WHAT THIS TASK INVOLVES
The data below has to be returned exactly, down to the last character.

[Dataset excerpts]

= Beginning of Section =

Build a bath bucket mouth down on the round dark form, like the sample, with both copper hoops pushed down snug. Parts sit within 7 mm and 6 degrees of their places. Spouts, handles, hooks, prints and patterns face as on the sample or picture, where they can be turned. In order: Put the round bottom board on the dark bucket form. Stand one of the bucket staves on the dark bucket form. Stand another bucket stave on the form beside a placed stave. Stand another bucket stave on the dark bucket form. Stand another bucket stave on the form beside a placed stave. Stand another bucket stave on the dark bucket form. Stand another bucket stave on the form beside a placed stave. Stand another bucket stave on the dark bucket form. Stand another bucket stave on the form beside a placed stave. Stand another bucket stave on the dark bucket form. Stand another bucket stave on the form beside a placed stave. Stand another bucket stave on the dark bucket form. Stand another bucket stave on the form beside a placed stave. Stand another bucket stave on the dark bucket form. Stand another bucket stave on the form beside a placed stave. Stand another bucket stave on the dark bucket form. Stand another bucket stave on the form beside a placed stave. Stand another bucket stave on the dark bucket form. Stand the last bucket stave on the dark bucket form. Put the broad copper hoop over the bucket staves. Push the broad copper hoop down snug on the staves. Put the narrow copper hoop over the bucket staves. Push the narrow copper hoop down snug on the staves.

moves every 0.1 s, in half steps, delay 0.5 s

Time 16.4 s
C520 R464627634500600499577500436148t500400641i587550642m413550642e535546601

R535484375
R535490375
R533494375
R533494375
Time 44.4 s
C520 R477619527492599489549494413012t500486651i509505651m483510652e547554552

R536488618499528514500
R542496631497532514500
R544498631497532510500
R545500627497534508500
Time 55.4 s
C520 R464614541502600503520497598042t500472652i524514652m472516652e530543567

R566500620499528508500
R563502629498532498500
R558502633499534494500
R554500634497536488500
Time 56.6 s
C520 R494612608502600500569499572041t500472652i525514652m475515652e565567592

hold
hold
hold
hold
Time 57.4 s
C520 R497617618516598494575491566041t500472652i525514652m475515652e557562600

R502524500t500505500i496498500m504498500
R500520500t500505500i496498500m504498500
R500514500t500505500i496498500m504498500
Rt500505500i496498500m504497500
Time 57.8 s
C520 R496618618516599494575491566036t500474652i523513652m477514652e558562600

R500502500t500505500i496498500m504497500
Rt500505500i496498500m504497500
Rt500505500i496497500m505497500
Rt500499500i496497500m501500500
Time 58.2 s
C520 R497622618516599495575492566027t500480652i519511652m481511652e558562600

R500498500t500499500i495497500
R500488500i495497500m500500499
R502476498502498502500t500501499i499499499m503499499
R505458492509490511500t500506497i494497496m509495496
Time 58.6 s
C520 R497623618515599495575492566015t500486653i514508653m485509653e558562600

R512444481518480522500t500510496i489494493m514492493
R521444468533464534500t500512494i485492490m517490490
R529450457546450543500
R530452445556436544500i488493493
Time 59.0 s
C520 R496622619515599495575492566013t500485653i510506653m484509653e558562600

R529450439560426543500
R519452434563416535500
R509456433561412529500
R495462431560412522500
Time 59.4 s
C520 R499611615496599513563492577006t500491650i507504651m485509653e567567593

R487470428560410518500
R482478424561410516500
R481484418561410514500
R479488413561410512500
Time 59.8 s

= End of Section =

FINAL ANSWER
Build a bath bucket mouth down on the round dark form, like the sample, with both copper hoops pushed down snug. Parts sit within 7 mm and 6 degrees of their places. Spouts, handles, hooks, prints and patterns face as on the sample or picture, where they can be turned. In order: Put the round bottom board on the dark bucket form. Stand one of the bucket staves on the dark bucket form. Stand another bucket stave on the form beside a placed stave. Stand another bucket stave on the dark bucket form. Stand another bucket stave on the form beside a placed stave. Stand another bucket stave on the dark bucket form. Stand another bucket stave on the form beside a placed stave. Stand another bucket stave on the dark bucket form. Stand another bucket stave on the form beside a placed stave. Stand another bucket stave on the dark bucket form. Stand another bucket stave on the form beside a placed stave. Stand another bucket stave on the dark bucket form. Stand another bucket stave on the form beside a placed stave. Stand another bucket stave on the dark bucket form. Stand another bucket stave on the form beside a placed stave. Stand another bucket stave on the dark bucket form. Stand another bucket stave on the form beside a placed stave. Stand another bucket stave on the dark bucket form. Stand the last bucket stave on the dark bucket form. Put the broad copper hoop over the bucket staves. Push the broad copper hoop down snug on the staves. Put the narrow copper hoop over the bucket staves. Push the narrow copper hoop down snug on the staves.

moves every 0.1 s, in half steps, delay 0.5 s

Time 16.4 s
C520 R464627634500600499577500436148t500400641i587550642m413550642e535546601

R535484375
R535490375
R533494375
R533494375
Time 44.4 s
C520 R477619527492599489549494413012t500486651i509505651m483510652e547554552

R536488618499528514500
R542496631497532514500
R544498631497532510500
R545500627497534508500
Time 55.4 s
C520 R464614541502600503520497598042t500472652i524514652m472516652e530543567

R566500620499528508500
R563502629498532498500
R558502633499534494500
R554500634497536488500
Time 56.6 s
C520 R494612608502600500569499572041t500472652i525514652m475515652e565567592

hold
hold
hold
hold
Time 57.4 s
C520 R497617618516598494575491566041t500472652i525514652m475515652e557562600

R502524500t500505500i496498500m504498500
R500520500t500505500i496498500m504498500
R500514500t500505500i496498500m504498500
Rt500505500i496498500m504497500
Time 57.8 s
C520 R496618618516599494575491566036t500474652i523513652m477514652e558562600

R500502500t500505500i496498500m504497500
Rt500505500i496498500m504497500
Rt500505500i496497500m505497500
Rt500499500i496497500m501500500
Time 58.2 s
C520 R497622618516599495575492566027t500480652i519511652m481511652e558562600

R500498500t500499500i495497500
R500488500i495497500m500500499
R502476498502498502500t500501499i499499499m503499499
R505458492509490511500t500506497i494497496m509495496
Time 58.6 s
C520 R497623618515599495575492566015t500486653i514508653m485509653e558562600

R512444481518480522500t500510496i489494493m514492493
R521444468533464534500t500512494i485492490m517490490
R529450457546450543500
R530452445556436544500i488493493
Time 59.0 s
C520 R496622619515599495575492566013t500485653i510506653m484509653e558562600

R529450439560426543500
R519452434563416535500
R509456433561412529500
R495462431560412522500
Time 59.4 s
C520 R499611615496599513563492577006t500491650i507504651m485509653e567567593

R487470428560410518500
R482478424561410516500
R481484418561410514500
R479488413561410512500
Time 59.8 s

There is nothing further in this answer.